Multi-Objective De Novo Drug Design with Conditional Graph Generative Model (1801.07299v3)

Abstract: Recently, deep generative models have revealed itself as a promising way of performing de novo molecule design. However, previous research has focused mainly on generating SMILES strings instead of molecular graphs. Although current graph generative models are available, they are often too general and computationally expensive, which restricts their application to molecules with small sizes. In this work, a new de novo molecular design framework is proposed based on a type sequential graph generators that do not use atom level recurrent units. Compared with previous graph generative models, the proposed method is much more tuned for molecule generation and have been scaled up to cover significantly larger molecules in the ChEMBL database. It is shown that the graph-based model outperforms SMILES based models in a variety of metrics, especially in the rate of valid outputs. For the application of drug design tasks, conditional graph generative model is employed. This method offers higher flexibility compared to previous fine-tuning based approach and is suitable for generation based on multiple objectives. This approach is applied to solve several drug design problems, including the generation of compounds containing a given scaffold, generation of compounds with specific drug-likeness and synthetic accessibility requirements, as well as generating dual inhibitors against JNK3 and GSK3$\beta$. Results show high enrichment rates for outputs satisfying the given requirements.

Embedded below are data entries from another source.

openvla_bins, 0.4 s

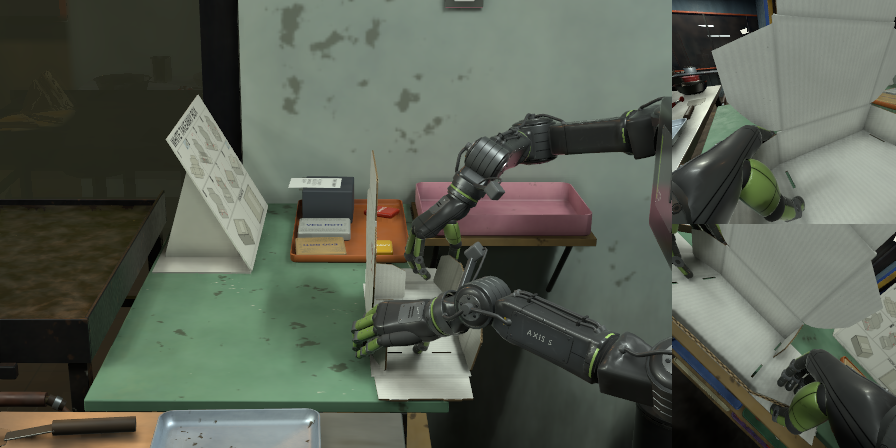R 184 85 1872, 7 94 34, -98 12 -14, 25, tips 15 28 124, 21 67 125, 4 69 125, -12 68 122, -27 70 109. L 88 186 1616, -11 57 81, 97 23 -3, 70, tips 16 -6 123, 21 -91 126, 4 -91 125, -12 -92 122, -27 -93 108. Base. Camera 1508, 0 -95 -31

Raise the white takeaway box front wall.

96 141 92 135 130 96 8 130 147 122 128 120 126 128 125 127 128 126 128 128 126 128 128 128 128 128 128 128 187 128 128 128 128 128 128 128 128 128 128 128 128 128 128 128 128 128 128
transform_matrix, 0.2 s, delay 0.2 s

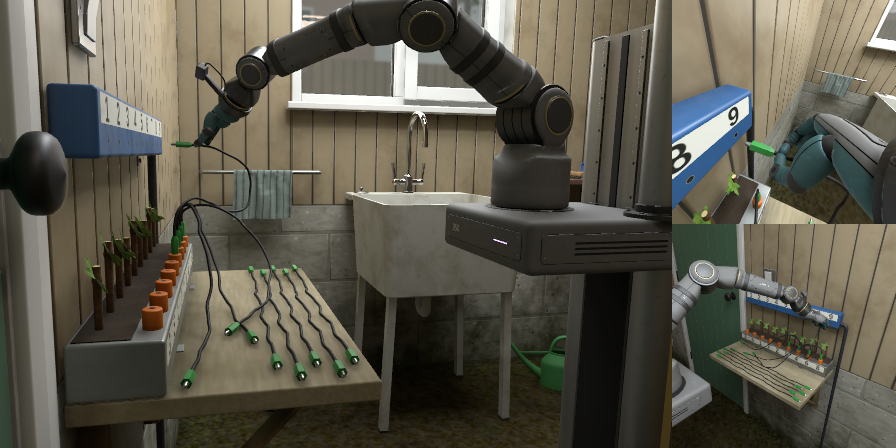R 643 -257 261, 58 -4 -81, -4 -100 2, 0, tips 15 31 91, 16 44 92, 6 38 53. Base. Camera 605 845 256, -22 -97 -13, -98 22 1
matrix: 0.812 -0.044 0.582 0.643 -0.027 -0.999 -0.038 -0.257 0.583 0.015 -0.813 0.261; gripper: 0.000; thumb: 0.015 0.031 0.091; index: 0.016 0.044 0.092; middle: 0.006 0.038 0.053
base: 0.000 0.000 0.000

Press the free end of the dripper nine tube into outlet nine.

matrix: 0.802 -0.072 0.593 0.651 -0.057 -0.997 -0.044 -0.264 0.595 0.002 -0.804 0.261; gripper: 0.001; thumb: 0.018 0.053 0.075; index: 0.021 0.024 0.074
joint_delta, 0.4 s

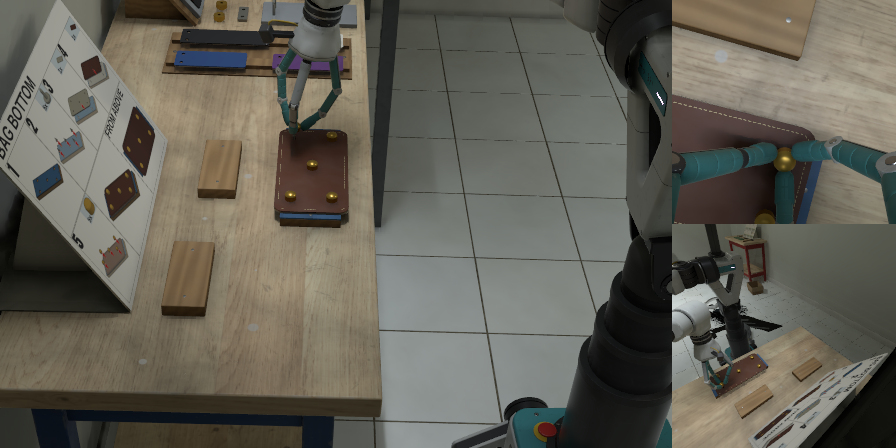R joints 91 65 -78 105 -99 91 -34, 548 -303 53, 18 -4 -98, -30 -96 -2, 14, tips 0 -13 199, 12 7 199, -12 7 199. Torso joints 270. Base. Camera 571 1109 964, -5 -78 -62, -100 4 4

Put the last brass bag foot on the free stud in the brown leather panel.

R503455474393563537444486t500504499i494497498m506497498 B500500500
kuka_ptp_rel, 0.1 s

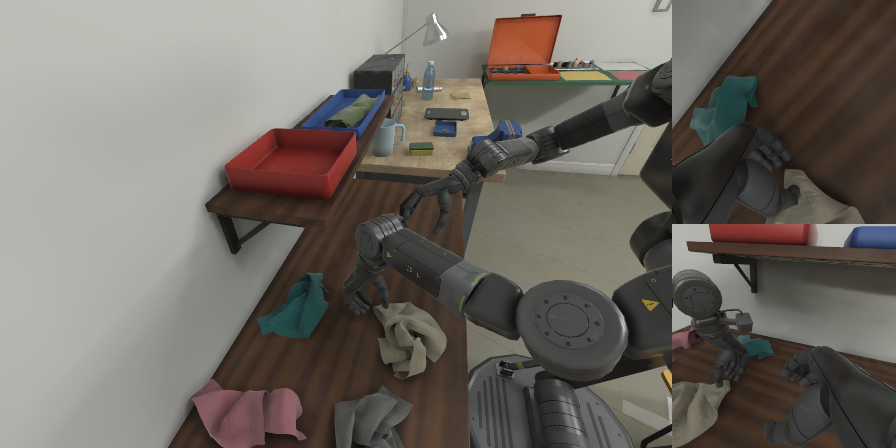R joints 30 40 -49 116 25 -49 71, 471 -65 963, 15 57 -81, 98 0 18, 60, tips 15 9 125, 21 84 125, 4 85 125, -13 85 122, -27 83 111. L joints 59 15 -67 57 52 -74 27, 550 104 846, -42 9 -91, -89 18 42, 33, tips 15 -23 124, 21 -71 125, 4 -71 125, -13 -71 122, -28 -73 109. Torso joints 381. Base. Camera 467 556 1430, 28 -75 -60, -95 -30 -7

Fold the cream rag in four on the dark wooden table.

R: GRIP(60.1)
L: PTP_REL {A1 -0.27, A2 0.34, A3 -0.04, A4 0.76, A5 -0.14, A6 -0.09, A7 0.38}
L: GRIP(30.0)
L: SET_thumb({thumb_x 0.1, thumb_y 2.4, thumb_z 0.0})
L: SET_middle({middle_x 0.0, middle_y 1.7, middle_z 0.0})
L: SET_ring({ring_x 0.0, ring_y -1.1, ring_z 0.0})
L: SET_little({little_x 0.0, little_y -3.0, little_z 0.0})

Multi-Objective De Novo Drug Design with Conditional Graph Generative Model

The paper "Multi-Objective De Novo Drug Design with Conditional Graph Generative Model" presents a sophisticated approach to the automated de novo design of drug molecules. This work shifts from the traditional SMILES-based molecule generation methods to a more direct representation using graph generative models, which offer an improved platform for simulating molecular structures more accurately, especially for molecules of considerable size as suggested by datasets like ChEMBL.

The research carried out by Yibo Li, Liangren Zhang, and Zhenming Liu introduces a graph generative model specifically tailored for the creation of molecular structures. Unlike conventional methods that often rely on SMILES representations susceptible to encoding errors unrelated to chemical structure, this paper employs graph representations where atoms and bonds are depicted as nodes and edges, respectively. Through this framework, the authors propose a more streamlined decoding process that significantly enhances the output validity and utility in drug design.

Key Contributions

1. Graph-Based Molecular Design: The authors propose a novel graph-based generative model that efficiently handles the combinatorial complexity of molecular design. It mitigates issues related to the SMILES format by naturally incorporating chemical rules within the graph structure.
2. Conditional Graph Generative Model: A noteworthy advancement in this paper is the introduction of a conditional model that can be trained to produce molecules meeting specific predefined criteria, such as containing certain molecular scaffolds and achieving particular drug-likeness or synthetic accessibility scores.
3. Optimization and Scalability: The graph model does away with recurrent units at the atom-level, opting instead for a Markovian or molecule-level recurrence representation. This choice improves scalability, allowing the model to process larger molecules efficiently.
4. Multi-Objective Target Design: The authors leverage this model to tackle complex drug design scenarios, such as the design of dual inhibitors targeting JNK3 and GSK3β. They achieve promising enrichment rates, showcasing the potential of this method in generating focused molecular libraries.
5. Evaluation Metrics and Results: The paper reports superior performance of the graph-based methods in producing valid molecular outputs compared to SMILES-based approaches. For example, the MolRNN model demonstrated a significantly higher rate of valid outputs, achieving a noteworthy 97% validity rate. Furthermore, the model adeptly generates output distributions aligning closely with targeted molecular property distributions in the test set, as evidenced by lower KL and JS divergence values.

Implications and Future Prospects

The conditional graph generative model delineated in this paper implies substantial progress in computational drug design, offering higher flexibility and capability to handle multi-objective criteria without requiring extensive fine-tuning. It lays a foundation for future studies to explore drug design tasks that necessitate high specificity and adaptability in molecular structures, such as allosteric modulators or selective kinase inhibitors.

Moreover, this paper underscores the potential of applying machine learning techniques in domain-specific contexts like pharmaceutical development, as these models can provide immediate utility in identifying and optimizing drug candidates. Potential research trajectories include refining these models to incorporate stereochemistry and extending them to the realms of biopharmaceuticals and complex natural products.

Overall, this paper exemplifies a significant step forward in molecular informatics, merging deep learning with the nuanced requirements of drug discovery, and foreshadows wider applications in personalized medicine and automated drug synthesis.